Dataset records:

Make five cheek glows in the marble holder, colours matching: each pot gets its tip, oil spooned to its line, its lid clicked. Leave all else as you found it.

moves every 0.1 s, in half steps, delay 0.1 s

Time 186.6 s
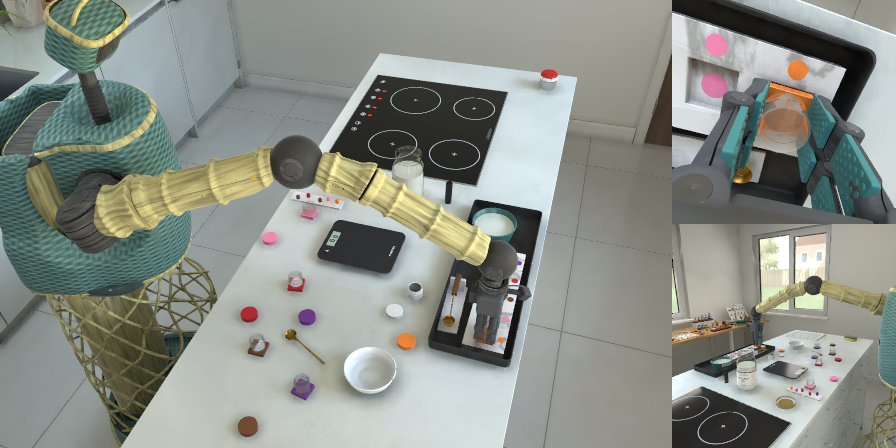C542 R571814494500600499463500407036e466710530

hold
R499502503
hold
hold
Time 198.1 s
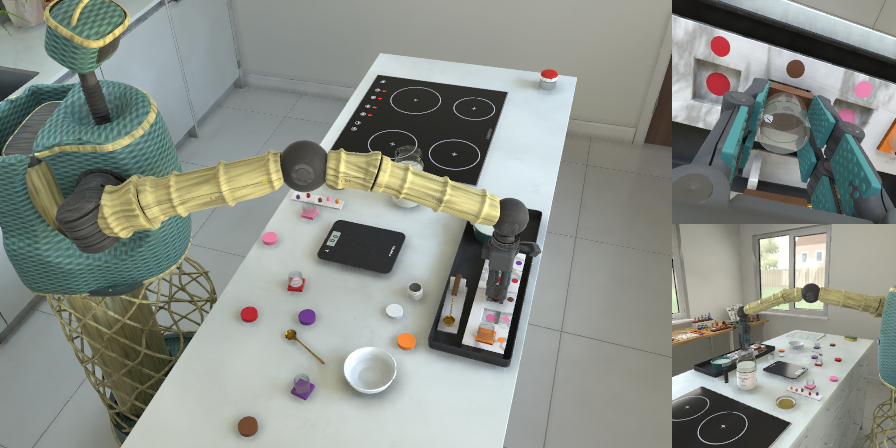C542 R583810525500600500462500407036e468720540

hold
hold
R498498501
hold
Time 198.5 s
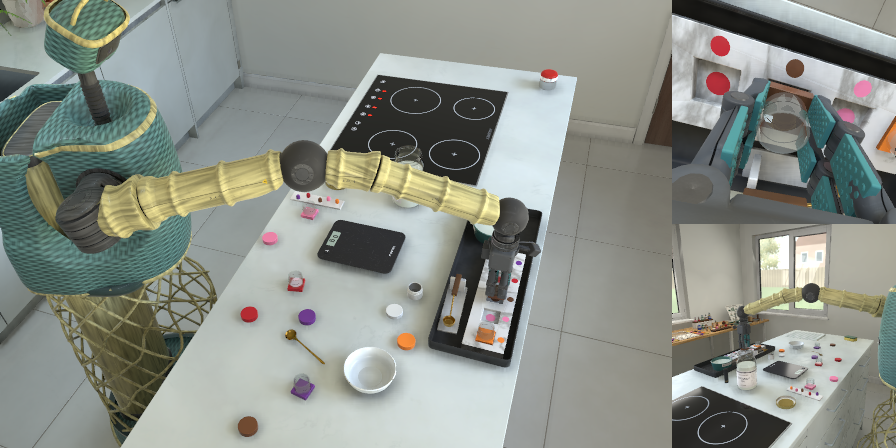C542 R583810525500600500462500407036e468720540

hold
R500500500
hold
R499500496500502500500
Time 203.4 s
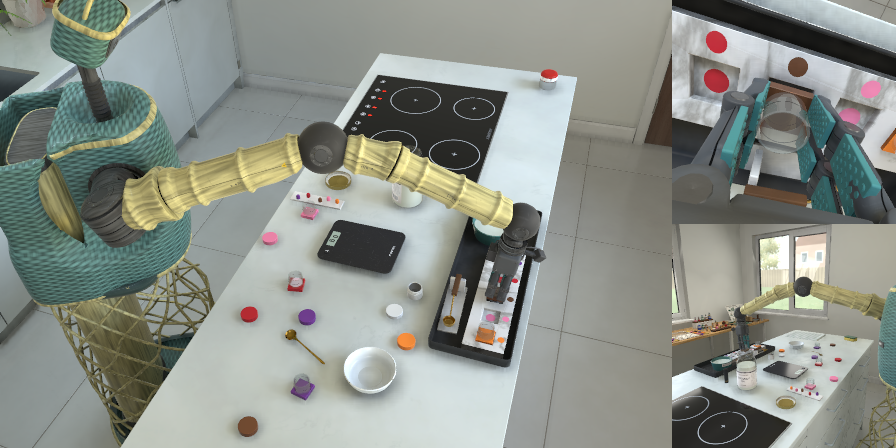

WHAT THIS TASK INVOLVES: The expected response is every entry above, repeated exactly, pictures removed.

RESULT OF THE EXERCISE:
Make five cheek glows in the marble holder, colours matching: each pot gets its tip, oil spooned to its line, its lid clicked. Leave all else as you found it.

moves every 0.1 s, in half steps, delay 0.1 s

Time 186.6 s
C542 R571814494500600499463500407036e466710530

hold
R499502503
hold
hold
Time 198.1 s
C542 R583810525500600500462500407036e468720540

hold
hold
R498498501
hold
Time 198.5 s
C542 R583810525500600500462500407036e468720540

hold
R500500500
hold
R499500496500502500500
Time 203.4 s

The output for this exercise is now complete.